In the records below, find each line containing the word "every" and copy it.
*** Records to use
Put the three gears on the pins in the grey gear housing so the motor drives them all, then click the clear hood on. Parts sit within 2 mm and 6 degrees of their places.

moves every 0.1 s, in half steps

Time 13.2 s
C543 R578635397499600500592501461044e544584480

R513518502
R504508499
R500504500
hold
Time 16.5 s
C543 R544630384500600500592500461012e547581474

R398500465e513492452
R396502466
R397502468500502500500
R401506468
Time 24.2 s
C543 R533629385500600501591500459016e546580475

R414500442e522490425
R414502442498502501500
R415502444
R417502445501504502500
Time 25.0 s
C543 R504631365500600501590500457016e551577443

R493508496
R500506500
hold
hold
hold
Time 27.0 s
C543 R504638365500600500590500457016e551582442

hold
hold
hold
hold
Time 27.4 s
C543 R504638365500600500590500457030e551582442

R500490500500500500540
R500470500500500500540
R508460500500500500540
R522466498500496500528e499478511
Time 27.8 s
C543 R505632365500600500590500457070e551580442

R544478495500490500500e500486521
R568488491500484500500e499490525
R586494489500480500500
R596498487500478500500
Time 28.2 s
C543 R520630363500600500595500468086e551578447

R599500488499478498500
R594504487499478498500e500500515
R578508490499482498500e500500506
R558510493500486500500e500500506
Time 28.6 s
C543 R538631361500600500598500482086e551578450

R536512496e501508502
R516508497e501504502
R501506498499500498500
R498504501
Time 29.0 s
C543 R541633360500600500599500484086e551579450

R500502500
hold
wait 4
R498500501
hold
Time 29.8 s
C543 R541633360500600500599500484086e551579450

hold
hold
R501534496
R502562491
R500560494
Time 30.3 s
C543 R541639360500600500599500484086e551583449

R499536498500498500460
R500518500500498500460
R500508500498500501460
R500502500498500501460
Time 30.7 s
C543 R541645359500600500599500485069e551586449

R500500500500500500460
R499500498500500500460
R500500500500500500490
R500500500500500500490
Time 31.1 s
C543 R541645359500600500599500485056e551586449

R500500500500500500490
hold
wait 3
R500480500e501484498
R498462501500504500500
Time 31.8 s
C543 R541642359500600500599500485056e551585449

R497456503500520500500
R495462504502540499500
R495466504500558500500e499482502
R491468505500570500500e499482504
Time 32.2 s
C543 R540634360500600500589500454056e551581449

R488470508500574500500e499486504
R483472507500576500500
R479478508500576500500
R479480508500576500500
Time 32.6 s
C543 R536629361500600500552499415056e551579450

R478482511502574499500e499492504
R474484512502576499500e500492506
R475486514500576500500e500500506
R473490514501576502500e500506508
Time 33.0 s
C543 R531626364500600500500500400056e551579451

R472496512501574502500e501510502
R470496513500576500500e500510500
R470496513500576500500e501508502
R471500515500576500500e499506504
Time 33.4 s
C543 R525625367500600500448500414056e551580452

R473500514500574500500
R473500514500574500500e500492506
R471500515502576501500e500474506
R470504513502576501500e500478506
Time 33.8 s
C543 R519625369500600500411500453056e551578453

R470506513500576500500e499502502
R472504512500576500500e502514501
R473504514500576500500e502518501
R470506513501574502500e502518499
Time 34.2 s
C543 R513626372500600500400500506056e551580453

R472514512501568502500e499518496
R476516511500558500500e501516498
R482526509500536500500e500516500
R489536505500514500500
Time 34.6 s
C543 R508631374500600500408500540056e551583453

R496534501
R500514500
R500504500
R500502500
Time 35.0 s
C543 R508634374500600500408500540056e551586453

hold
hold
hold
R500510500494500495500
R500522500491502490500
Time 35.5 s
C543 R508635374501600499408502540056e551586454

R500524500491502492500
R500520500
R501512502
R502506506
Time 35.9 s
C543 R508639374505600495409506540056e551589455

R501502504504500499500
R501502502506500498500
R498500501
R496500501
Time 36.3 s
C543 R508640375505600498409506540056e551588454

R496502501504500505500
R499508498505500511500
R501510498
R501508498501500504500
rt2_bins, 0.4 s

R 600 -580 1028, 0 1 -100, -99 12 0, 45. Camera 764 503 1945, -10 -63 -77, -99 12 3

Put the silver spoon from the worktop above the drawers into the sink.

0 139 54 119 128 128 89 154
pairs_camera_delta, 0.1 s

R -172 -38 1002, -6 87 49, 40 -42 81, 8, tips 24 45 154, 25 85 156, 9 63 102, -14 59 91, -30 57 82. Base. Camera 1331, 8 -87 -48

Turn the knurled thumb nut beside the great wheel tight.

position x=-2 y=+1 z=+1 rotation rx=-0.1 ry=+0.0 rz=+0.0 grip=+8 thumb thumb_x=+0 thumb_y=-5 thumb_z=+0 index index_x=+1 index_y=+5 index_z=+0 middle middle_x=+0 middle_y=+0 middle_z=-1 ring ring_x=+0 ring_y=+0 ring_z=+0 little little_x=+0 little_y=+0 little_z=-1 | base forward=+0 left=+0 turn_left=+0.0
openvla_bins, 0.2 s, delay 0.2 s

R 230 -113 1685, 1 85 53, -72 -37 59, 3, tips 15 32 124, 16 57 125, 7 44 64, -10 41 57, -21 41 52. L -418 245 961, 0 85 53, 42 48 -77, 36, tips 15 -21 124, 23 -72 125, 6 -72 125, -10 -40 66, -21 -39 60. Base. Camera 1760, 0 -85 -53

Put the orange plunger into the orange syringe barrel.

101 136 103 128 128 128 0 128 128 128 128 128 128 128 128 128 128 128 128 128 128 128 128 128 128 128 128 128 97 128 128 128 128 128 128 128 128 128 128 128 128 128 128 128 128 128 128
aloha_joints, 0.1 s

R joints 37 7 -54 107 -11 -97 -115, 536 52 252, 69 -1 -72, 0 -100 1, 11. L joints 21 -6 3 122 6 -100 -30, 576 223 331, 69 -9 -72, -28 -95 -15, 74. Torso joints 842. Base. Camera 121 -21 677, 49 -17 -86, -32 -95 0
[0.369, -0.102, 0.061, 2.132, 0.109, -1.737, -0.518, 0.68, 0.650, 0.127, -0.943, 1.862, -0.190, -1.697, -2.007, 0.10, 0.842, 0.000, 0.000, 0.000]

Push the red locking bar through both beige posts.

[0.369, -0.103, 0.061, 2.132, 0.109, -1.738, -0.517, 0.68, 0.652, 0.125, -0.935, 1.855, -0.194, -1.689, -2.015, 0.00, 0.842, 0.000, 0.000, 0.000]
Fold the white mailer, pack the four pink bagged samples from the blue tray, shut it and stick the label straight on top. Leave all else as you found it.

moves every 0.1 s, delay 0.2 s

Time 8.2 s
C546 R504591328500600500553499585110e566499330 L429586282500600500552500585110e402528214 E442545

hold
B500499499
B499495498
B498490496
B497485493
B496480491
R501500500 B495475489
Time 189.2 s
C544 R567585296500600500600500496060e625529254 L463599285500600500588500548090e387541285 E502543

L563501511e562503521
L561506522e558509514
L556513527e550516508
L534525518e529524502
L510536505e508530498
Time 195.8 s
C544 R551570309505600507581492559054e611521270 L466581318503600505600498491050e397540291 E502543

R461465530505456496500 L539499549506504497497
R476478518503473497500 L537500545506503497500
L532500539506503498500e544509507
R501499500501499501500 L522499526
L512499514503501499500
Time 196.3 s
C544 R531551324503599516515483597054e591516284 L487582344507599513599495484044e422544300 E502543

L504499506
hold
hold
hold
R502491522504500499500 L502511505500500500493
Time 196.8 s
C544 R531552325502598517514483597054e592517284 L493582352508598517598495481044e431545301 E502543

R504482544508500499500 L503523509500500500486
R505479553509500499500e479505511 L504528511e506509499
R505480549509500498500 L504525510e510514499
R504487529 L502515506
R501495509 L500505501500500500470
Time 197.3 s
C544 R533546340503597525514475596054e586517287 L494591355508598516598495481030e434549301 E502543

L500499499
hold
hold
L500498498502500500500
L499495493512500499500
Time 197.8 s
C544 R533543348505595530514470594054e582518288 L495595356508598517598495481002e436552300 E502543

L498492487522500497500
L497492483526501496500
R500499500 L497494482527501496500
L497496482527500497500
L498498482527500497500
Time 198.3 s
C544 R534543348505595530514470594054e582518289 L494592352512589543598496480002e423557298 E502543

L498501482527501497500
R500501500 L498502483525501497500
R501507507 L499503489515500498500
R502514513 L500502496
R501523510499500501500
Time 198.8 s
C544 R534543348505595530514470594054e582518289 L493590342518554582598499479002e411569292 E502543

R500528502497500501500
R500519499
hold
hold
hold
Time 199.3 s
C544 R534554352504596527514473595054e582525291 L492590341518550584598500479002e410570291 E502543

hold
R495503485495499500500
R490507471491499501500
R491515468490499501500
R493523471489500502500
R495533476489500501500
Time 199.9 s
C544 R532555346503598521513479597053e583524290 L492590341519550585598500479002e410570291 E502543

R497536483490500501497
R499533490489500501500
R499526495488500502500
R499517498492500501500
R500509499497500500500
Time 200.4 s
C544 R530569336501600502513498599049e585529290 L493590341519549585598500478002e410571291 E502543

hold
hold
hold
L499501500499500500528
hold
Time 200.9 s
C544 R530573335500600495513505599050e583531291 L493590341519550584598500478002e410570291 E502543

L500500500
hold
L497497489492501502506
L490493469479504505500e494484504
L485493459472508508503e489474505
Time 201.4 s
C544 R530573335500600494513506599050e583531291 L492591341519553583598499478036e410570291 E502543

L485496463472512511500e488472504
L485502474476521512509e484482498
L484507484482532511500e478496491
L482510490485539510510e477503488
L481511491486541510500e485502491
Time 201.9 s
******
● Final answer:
moves every 0.1 s, in half steps
moves every 0.1 s, delay 0.2 s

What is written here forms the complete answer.